IBM simula 500 mil millones de neuronas y 100 billones de sinapsis

En una simulación neuronal sin precedentes, IBM ha logrado simular 500 mil millones de neuronas y 100 billones de sinapsis. Para ello ha utilizado Sequoia, el segundo superordenador más grande del mundo con millón y medio de núcleos. Esto es una proeza computacional, pero tiene poco que ver con la neurociencia. Veamos por qué.

Neuronas

El departamento de Cognitive Computing de IBM en Almaden dirigido por Dharmendra S. Modha lleva unos años realizando asombrosas simulaciones en el contexto del proyecto DARPA SyNAPSE. Como parte de este proyecto, anunció la simulación a la escala del córtex de un ratón, luego de una rata y más tarde de un gato.

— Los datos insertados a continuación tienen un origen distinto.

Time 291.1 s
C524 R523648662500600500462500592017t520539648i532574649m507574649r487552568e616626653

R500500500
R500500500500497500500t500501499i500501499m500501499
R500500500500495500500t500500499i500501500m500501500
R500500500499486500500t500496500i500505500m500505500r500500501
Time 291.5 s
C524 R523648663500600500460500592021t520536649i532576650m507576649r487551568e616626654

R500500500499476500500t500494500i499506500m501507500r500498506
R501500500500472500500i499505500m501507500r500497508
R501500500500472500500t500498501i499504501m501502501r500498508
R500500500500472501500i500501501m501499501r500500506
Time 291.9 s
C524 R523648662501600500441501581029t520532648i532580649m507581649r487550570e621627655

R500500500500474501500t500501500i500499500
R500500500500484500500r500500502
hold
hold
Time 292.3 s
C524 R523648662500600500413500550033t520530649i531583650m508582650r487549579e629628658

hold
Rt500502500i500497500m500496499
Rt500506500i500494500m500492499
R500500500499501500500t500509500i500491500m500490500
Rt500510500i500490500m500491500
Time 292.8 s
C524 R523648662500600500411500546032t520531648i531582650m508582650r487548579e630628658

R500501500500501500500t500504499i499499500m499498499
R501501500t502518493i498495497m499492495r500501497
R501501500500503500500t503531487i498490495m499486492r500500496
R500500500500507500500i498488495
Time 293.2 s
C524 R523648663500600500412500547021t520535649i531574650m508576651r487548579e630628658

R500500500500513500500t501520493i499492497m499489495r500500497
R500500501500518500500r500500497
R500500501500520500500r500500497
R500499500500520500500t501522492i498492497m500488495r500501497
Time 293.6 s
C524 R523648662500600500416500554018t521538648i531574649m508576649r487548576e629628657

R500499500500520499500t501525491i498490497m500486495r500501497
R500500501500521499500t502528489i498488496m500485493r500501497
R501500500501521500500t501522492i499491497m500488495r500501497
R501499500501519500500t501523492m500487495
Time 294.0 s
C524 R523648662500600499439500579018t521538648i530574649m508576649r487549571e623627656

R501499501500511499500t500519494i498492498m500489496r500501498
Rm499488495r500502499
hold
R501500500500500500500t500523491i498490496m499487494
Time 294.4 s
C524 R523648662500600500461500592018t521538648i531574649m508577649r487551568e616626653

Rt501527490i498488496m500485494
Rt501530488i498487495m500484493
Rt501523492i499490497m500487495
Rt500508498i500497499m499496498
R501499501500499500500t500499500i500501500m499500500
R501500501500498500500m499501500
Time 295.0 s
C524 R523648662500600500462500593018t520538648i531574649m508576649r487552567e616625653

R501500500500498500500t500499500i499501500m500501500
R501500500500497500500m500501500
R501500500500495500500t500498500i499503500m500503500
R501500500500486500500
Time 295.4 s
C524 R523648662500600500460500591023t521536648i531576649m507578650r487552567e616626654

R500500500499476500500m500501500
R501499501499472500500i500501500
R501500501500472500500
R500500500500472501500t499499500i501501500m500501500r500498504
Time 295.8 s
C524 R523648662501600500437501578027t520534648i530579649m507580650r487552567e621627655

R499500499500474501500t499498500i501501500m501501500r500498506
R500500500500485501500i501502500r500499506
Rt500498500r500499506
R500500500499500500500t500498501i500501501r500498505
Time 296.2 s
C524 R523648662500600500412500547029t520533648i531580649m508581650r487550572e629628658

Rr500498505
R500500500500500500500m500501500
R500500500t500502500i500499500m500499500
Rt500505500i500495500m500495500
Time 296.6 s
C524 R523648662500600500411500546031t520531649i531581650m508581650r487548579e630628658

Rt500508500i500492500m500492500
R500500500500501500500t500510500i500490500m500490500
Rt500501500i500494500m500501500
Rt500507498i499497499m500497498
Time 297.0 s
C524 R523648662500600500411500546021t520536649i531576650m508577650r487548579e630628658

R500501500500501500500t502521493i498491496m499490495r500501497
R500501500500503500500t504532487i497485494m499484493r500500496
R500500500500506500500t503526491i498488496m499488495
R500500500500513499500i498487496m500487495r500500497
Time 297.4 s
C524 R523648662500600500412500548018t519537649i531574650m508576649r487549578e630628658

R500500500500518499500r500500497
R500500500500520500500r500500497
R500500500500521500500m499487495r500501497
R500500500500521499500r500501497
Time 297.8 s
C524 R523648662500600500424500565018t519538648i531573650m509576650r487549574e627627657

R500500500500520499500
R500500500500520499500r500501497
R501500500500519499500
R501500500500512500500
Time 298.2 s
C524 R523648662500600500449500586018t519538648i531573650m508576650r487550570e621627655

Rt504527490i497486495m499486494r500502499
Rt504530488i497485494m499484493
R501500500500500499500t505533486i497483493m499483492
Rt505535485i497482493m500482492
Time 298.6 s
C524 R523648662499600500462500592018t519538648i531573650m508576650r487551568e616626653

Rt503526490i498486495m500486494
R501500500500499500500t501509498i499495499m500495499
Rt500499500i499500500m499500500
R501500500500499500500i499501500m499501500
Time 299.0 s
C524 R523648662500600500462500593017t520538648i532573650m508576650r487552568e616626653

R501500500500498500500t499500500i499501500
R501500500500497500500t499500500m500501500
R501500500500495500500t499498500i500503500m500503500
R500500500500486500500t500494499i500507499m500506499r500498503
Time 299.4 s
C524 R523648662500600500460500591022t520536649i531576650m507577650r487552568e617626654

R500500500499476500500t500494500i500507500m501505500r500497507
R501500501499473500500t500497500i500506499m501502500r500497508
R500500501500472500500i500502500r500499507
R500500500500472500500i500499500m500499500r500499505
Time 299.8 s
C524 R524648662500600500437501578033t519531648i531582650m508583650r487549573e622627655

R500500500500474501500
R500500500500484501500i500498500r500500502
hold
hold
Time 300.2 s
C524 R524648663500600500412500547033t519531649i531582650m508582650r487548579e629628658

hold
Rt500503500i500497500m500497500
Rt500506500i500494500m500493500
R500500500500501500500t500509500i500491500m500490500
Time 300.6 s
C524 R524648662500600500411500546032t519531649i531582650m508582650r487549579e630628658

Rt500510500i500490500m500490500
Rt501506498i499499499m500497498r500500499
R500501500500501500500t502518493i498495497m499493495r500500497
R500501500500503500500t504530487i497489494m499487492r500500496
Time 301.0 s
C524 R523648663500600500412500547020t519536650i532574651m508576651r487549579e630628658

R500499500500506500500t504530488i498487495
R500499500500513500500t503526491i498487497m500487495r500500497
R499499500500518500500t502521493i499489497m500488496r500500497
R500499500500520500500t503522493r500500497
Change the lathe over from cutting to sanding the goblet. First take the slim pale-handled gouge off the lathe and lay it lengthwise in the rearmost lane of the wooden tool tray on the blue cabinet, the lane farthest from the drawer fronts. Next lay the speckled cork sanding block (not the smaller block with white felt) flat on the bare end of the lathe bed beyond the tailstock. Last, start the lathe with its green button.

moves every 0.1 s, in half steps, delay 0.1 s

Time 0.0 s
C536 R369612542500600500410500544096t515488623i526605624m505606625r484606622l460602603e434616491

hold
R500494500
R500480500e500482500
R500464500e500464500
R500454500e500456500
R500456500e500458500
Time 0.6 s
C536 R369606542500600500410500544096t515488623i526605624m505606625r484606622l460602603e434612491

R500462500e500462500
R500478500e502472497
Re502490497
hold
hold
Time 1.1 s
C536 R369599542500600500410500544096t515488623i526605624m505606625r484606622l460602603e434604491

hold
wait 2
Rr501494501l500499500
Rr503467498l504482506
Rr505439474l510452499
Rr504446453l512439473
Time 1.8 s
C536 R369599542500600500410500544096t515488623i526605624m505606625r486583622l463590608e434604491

El objetivo de este programa es crear un chip neurosináptico que supone una ruptura con la arquitectura tradicional de los ordenadores. Esta arquitectura es la llamada Von Neumann que usan la totalidad de los ordenadores en la actualidad, incluidos móviles y tarjetas. En la arquitectura Von Neumann la memoria está separada del procesador, el hardware del software y los programas están separados de los datos. Ha sido muy exitosa mientras se cumplía la miniaturización de componentes expresada en la ley de Moore: cada dos años se duplica el número de transistores en un espacio dado. El problema es que estamos llegando a los límites del átomo y que la ley dejará de cumplirse.

Chip Neurosinaptico

El chip neurosináptico es una ruptura total con la arquitectura Von Neumann. Se basa en el diseño de las neuronas en las que no hay distinción entre hw y sw, programas y datos, memoria y procesador. El chip consiste en una matriz de neuronas y entre sus cruces se realizan las sinapsis. De este modo, cada sinapsis del chip es hw y sw, proceso y memoria, programa y datos. Dado que todo está distribuido, no es necesaria un miniaturización tan extrema y sobre todo, un reloj tan rápido. Frente a los actuales gigahercios de frecuencia, las neuronas se disparan a un hercio, y en el caso del chip a 8 hercios. Además, los procesadores son clock driven, es decir, actúan bajo la batuta del reloj mientras que las neuronas son event driven, actúan solo si hay actividad que realizar.

Uno de los objetivos es reducir el consumo eléctrico. Un cerebro consume lo que una bombilla pequeña, 20 vatios. Un superordenador consume cientos de megavatios. El nuevo chip tiene un consumo muy reducido. Estos chips están construidos con tecnología de silicio clásica CMOS.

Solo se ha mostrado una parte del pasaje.